O senador dos Estados Unidos Tom Cotton apresentou uma proposta que obriga a Dependência Mediano de Perceptibilidade (CIA) a investigar a presença da China no agronegócio brasílio. A medida integra o teor da Seção 514 do projeto de lei de autorização de perceptibilidade, referente à dotação orçamentária para o setor até 2026. O republicano preside o Comitê de Perceptibilidade do Parlamento. O projeto prevê que as agências de perceptibilidade norte-americanas produzam relatório em 60 dias
A proposta determina principalmente que o diretor de Perceptibilidade Vernáculo, com suporte da CIA, faça uma avaliação em detalhes sobre os investimentos chineses. O processo deverá, da mesma forma, examinar se o presidente da China, Xi Jinping, manteve contato direto ou articulou estratégias com lideranças brasileiras. A investigação se dará em parceria com os departamentos de Estado e de Lavra dos EUA.

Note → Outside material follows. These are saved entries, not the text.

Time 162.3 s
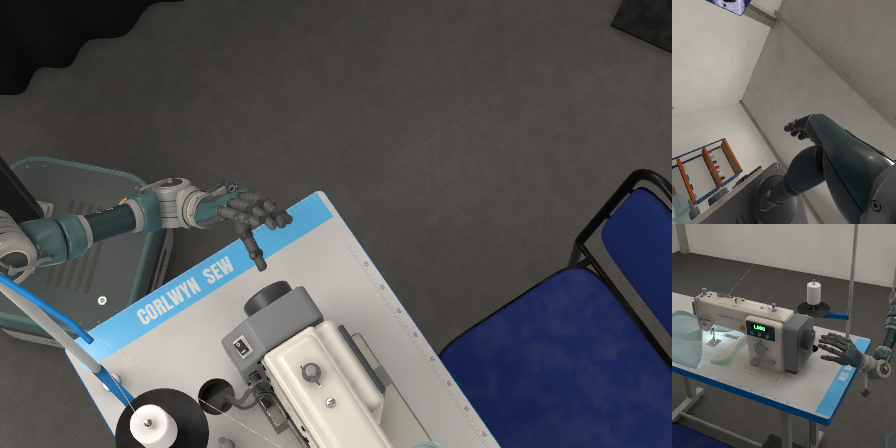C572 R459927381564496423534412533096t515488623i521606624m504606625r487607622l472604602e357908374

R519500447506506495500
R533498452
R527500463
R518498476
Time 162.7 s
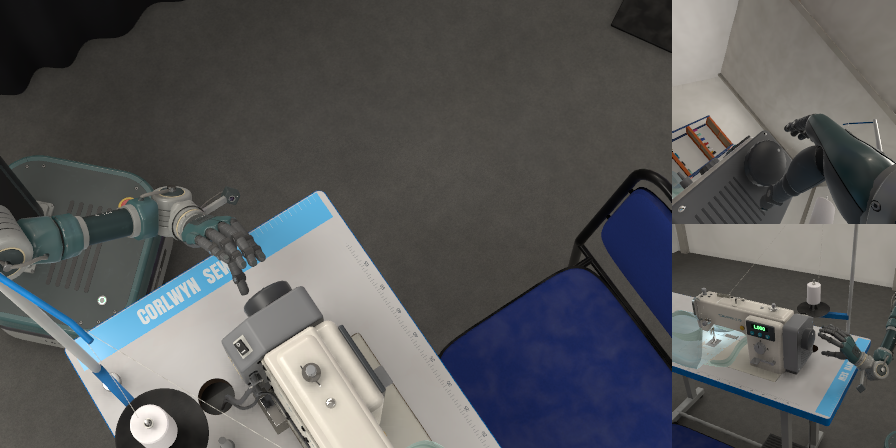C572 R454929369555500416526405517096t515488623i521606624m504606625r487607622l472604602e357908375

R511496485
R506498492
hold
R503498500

Senador mantém vigilância sobre Pequim
Segundo informações do site Revista Sociedade Militar, o Senado acolheu o pedido no dia 17 de julho. A partir da promulgação da lei, o protocolo estipula um prazo de 60 dias para que o relatório seja entregue ao Congresso. Proprietário de uma postura sátira em relação à China, Cotton é responsável de livros sobre o tema. Um deles tem o título Sete coisas que você não pode manifestar sobre a China.
Na obra, ele afirma que o país asiático representa uma prenúncio global. Sustenta que Pequim estaria promovendo uma guerra econômica, infiltrando-se em instituições norte-americanas e ameaçando o horizonte das próximas gerações dos Estados Unidos. O senador já elaborou outros projetos em resguardo de segmentos uma vez que o farmacêutico.

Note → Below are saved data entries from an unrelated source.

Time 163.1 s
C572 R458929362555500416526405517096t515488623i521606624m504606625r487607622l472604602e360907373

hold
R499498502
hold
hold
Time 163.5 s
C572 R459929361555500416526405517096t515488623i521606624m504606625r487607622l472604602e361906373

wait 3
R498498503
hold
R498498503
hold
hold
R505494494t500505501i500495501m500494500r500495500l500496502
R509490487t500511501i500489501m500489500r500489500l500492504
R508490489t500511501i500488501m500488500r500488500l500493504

Tom Cotton é senador pelo estado do Arkansas desde 2015 e membro do Partido Republicano. Ex-militar, formou-se em Recta pela Universidade de Harvard. Sua curso tem uma vez que destaques a atuação na política externa, muito uma vez que na extensão de segurança pátrio. Outrossim, registra um poderoso combate à influência da China e do Irã no contexto geopolítico.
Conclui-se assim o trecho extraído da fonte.